Or maybe the inventor was Puthoff.  I think the Puthoff measured the velocity 
of the projected gravity pulse at a velocity greater than the speed of light.  

At the report of that experiment I wondered if the expansion of the Universe 
could be related to the speed of the gravity pulse that, I think, was measured 
by Puthoff.  

It was Podkletnov that hooked up with NASA to investigate anti-gravity I 
believe.  

Bob Cook

From: Bob Cook 
Sent: Tuesday, March 15, 2016 11:33 AM
To: vortex-l@eskimo.com 
Subject: [Vo]:Re: EM Drive(s)

The anti gravity devices that have been described, including those that can 
project gravity impulses at more than the speed of light, should not be 
forgotten.  I think its inventor was named Podkletnov.

From: Russ George 
Sent: Tuesday, March 15, 2016 10:00 AM
To: vortex-l@eskimo.com 
Subject: RE: [Vo]:Re: EM Drive(s)

I believe that anyone with eyes and experience can see in the many EM drive 
reports the apparent evidence for the absence of emissions inside and outside 
of the microwave spectrum of the several EM drives that have been widely 
reported on. There is no joy in beating the fantasy strawman to death that 
presumes the researchers were nincompoops. (I acknowledge that there are some 
denizens inhabiting the ecology of atoms and the internet for whom such 
nincompoop presumptions is the reward, but no one here on Vortex-l is such a 
beast, right ;) The amount of apparent thrust and trend of thrust clearly 
demands something unknown about EM Drives and one does not so simply catch the 
unknown in nets of the known.  Perhaps on the 23 of March BBC Horizons will 
reveal more on its program on gravity including Shawyer and his EM drive.

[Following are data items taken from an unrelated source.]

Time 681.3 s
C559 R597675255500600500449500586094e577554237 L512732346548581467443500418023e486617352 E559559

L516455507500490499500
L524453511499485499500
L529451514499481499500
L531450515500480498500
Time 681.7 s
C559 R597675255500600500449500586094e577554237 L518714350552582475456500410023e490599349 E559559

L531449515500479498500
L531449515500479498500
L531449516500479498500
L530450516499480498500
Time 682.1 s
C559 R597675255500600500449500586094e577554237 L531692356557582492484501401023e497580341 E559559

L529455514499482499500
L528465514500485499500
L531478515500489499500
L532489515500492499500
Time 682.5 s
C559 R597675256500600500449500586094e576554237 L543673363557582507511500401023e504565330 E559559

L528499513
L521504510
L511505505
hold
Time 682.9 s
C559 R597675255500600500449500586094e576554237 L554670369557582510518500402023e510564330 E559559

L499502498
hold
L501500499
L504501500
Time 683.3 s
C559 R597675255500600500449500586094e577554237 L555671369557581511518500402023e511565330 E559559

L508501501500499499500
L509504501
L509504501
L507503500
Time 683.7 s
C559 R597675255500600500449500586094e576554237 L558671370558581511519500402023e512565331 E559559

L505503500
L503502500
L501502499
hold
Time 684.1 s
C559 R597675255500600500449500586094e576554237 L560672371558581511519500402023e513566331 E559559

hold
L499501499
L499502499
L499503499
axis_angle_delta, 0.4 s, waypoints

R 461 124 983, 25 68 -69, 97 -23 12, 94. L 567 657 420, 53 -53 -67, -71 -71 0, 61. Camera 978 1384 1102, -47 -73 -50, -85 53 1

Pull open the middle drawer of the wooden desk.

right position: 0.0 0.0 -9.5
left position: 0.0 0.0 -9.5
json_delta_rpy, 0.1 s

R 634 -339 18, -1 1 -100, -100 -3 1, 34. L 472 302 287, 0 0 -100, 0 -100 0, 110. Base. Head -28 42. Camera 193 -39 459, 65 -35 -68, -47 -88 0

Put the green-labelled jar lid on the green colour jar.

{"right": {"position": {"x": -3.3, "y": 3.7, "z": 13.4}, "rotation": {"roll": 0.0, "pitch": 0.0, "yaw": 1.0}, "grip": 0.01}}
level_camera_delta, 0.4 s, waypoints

The 
pacing and paucity of research reports leaves one nearly breathless in 
anticipation.

 

From: Eric Walker [mailto:eric.wal...@gmail.com] 
Sent: Monday, March 14, 2016 11:48 PM
To: vortex-l@eskimo.com
Subject: Re: [Vo]:Re: EM Drive(s)

 

On Tue, Mar 15, 2016 at 1:45 AM, Russ George <russ.geo...@gmail.com> wrote:

 

  Well since most microwave leak detectors are actually pretty broadband rf 
detectors so most rf can be ruled out, no appreciable heating is seen so no ir, 
no visible light, no massive sound so no acoustic, live lab rats so no ionizing 
radiation, what’s left that might be made and detected???

 

Are you inferring that no radiation was observed outside of the microwave 
spectrum, or are you reporting a specific claim?